24/01/2016 § Leave a comment

The lesson yesterday with Ehsan concentrated mostly on the Farafaza samai. As usual I seem to be having problems with getting the rhythm correct in some parts and this is something I should really concentrate more on improving. One of the most interesting parts of the lesson was the fact that I have been fingering the fourth hana of the piece incorrectly, playing it higher up the neck than necessary. Ehsan said that I should concentrate on playing it lower down round the centre of the fingerboard, which I find easier. He seemed to be quite pleased with my progress with the piece overall.

With regard to the tradition, I asked him why we were concentrating on samais. He said that there were many different types of pieces [longa, sirto etc] but that samai was the most commonly recognisable and it had the most variety in technique, presumably with regard to the fact that it changes time signature and maqam throughout, mostly normally – it may be worth reading up on some supporting literature of the samai.

He also stressed the importance of Haydar on the tradition, just with regard to how he advanced the discipline and that before he came along ‘Arabic people were asleep’, doing things with the oud which were beforehand unthinkable. It’s clear to me that I should concentrate on a Haydar piece if I am going to examine a samai, and preferably one which I should play in performance.

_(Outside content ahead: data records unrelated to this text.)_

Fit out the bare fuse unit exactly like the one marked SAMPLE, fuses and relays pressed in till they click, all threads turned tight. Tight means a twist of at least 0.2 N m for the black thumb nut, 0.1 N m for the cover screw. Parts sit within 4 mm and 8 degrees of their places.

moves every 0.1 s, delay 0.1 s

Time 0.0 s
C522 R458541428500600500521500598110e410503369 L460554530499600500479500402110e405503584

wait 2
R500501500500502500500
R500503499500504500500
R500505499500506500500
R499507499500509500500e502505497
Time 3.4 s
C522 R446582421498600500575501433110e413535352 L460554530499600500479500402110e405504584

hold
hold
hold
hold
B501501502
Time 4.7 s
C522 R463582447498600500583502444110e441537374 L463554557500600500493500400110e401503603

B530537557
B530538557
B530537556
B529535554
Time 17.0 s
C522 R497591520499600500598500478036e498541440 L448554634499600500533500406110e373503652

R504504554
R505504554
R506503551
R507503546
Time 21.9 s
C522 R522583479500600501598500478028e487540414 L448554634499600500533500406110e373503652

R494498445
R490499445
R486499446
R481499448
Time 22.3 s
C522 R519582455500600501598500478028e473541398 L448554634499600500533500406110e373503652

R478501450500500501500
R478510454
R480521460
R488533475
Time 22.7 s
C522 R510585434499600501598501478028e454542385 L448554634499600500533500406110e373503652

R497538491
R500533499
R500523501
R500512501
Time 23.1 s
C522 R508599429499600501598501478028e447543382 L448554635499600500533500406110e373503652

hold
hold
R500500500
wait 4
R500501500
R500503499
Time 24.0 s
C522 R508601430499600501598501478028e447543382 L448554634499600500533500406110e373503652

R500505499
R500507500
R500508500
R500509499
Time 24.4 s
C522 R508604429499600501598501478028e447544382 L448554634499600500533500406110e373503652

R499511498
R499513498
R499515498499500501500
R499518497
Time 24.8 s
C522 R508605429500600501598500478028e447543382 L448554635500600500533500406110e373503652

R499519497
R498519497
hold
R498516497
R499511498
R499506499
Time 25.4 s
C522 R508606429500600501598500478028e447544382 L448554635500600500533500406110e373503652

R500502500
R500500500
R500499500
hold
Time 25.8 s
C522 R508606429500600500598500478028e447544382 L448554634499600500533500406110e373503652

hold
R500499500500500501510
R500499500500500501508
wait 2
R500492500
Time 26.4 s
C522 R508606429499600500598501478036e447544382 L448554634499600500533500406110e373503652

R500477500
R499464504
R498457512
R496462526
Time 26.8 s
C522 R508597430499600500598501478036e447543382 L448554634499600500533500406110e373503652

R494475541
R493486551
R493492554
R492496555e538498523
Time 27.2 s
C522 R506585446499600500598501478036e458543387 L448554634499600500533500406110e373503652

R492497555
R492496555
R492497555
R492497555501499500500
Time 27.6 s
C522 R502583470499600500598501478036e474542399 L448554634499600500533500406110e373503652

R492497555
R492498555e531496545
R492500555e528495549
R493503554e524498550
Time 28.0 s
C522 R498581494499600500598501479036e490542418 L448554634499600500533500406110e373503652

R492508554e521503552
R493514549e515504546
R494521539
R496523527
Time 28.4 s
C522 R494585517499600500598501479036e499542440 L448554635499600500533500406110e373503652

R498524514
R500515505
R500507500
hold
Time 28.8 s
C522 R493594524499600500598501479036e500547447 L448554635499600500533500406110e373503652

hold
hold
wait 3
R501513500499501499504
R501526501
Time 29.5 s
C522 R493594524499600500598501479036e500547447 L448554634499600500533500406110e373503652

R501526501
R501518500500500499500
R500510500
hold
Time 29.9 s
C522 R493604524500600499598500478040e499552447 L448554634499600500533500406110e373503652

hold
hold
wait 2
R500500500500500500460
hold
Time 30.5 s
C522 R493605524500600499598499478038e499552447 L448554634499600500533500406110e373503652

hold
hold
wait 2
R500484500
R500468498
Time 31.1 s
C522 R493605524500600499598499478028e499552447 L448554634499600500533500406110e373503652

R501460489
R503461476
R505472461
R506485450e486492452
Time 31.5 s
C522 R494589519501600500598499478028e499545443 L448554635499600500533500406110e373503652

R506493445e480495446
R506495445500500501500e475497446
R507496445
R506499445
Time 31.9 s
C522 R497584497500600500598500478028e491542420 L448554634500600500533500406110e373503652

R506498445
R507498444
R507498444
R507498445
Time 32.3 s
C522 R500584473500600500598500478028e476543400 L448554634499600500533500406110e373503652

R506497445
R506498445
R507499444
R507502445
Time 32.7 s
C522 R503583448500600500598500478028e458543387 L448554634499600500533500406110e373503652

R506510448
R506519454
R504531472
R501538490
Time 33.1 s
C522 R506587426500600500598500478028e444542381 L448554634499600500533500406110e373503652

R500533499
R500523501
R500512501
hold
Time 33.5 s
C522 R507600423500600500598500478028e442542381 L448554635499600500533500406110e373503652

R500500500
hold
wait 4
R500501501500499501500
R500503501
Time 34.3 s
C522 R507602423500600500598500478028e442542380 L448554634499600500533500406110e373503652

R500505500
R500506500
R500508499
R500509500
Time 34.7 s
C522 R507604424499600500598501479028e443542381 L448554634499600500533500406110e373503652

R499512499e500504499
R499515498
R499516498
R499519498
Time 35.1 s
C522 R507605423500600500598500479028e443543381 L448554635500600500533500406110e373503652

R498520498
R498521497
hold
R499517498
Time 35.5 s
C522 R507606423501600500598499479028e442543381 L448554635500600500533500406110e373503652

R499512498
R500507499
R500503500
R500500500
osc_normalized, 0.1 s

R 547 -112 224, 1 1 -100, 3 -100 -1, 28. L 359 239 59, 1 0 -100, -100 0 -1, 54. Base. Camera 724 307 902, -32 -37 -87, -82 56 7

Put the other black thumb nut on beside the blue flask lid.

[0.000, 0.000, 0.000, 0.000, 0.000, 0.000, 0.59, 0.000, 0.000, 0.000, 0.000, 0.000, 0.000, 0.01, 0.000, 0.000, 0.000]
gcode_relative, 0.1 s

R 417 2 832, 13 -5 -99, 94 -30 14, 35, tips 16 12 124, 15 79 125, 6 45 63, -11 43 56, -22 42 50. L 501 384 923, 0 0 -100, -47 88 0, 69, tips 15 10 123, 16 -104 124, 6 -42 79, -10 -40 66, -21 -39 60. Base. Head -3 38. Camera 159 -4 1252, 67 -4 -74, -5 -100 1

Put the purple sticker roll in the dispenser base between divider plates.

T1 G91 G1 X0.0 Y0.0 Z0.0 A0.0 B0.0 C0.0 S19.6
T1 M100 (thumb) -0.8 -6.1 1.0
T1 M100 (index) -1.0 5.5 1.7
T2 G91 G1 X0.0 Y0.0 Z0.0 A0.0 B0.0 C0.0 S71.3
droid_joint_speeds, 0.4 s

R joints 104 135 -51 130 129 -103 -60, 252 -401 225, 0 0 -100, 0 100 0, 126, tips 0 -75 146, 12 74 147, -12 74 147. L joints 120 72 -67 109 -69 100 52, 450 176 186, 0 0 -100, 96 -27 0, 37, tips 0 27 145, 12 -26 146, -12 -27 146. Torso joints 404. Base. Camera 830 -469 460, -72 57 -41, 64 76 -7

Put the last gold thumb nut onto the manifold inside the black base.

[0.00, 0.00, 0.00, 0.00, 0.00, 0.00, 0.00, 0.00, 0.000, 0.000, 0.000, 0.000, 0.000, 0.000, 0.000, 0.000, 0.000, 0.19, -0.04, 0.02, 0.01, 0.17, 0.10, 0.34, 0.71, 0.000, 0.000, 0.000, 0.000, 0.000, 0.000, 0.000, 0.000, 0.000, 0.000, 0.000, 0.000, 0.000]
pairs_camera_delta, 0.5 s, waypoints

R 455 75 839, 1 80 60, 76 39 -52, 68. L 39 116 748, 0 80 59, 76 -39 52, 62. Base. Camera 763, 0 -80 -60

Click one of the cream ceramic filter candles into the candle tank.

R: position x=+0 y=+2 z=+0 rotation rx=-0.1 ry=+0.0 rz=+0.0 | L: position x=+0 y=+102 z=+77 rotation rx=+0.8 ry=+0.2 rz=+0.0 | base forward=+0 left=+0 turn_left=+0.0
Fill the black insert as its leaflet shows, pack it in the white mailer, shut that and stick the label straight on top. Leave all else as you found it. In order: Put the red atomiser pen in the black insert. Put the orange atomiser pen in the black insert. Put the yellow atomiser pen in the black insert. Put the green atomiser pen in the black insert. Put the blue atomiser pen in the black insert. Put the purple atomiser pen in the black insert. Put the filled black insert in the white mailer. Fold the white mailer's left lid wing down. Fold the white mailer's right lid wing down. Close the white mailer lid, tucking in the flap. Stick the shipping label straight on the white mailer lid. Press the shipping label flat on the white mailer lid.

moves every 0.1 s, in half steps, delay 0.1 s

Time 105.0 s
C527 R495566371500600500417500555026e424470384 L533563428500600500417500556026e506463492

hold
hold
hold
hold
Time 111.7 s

He also provided me with a new piece to play, a Bayat Samai by Al Aryran. I am, at present, completely unfamiliar with the piece but it’s nice to have one on Bayat. From what I can tell there is no high playing on the neck, the highest note being the Fa. I am curious to see where the difficulties will lie in the piece, I presume they will be rhythmic. Ehsan told me to copy the piece and hand him back the sheet music in a fortnight. I am unclear whether he was referring to photocopying though ideally I should copy it out. The piece is about fourteen staves so it would only take about one stave a day to do.

 

Ehsan also empahsised the importance of getting acquainted with intervallic structure and that these were the key to transposition. I should get to know the intervallic structures of all the major maqams – which was something I used to know well and I need to get back to. Particularly rast, nahawand, hijaz, saba, segah, bayat, kurd and possibly huzzam.